May 19, 2026Above Ground Gear

You served. You sacrificed. You were promised care.

Now, on Thursday May 21, 2026, a House subcommittee will sit down to decide whether to cancel $16.5 billion in VA medical care funding that Congress already approved β€” money that was legally set aside specifically to protect veterans from political budget fights.

This is not a hypothetical. This is happening right now.

What's Actually on the Table

The Trump administration's FY2027 budget request asks for $488.2 billion for the VA β€” a 7.7 percent increase on paper.

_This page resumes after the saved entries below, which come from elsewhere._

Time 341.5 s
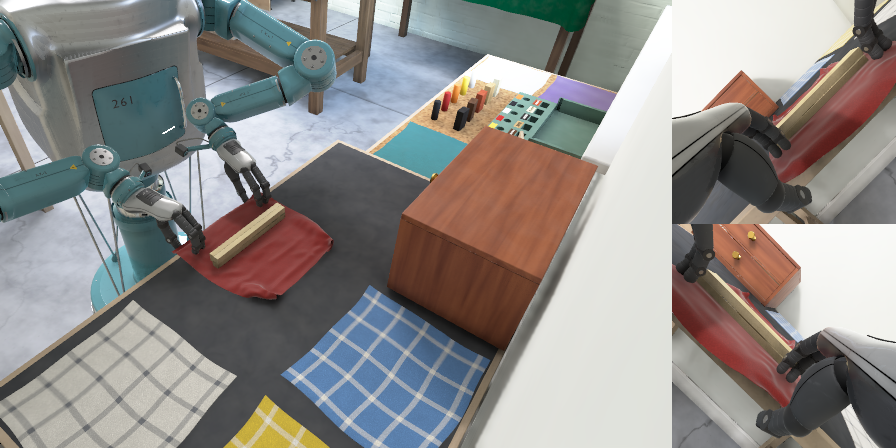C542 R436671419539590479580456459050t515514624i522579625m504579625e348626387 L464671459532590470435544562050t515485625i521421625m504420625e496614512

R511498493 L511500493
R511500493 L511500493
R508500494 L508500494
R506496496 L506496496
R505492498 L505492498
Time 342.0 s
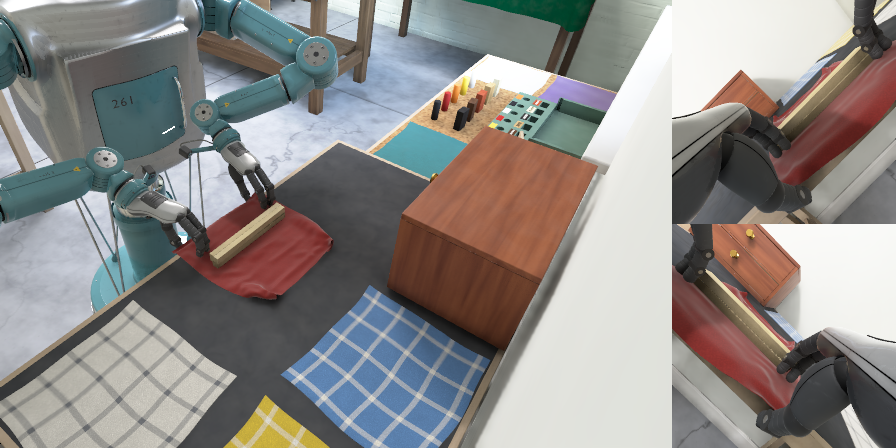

But buried inside that request is a proposal to rescind $16.5 billion of the $131.4 billion already enacted as FY2026 advance appropriations for VA Medical Care.

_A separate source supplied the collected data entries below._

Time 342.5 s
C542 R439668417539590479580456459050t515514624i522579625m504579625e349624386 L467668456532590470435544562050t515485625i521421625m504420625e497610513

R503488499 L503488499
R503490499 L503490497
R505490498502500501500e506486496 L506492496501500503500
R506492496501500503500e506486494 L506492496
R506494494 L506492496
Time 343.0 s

Let that sink in. Congress already approved that money. Veterans were already counting on it. And now the administration wants to take it back.

Advance appropriations were created for one reason: to protect VA healthcare from government shutdowns and budget standoffs. They exist so that when Washington can't agree on a budget, veterans don't lose their doctors, their prescriptions, or their mental health appointments. Canceling them doesn't just cut funding β€” it dismantles the firewall that protects veterans from political dysfunction.

40,000 Employees Gone β€” and Counting

The budget fight doesn't happen in a vacuum. The VA has already shed 40,000 employees under Department of Government Efficiency (DOGE) oversight, which canceled 14,000 contracts and let 2,000 more expire. The original target was 83,000 job cuts before being walked back to 30,000 net losses through attrition.

Think about what that means on the ground. Fewer claims processors. Longer wait times. Mental health appointments harder to get. The VA processed over 1.5 million disability claims in the first half of FY2026 β€” a record pace β€” but that was with the workforce that existed before the cuts fully hit. What happens when the people doing that work are gone?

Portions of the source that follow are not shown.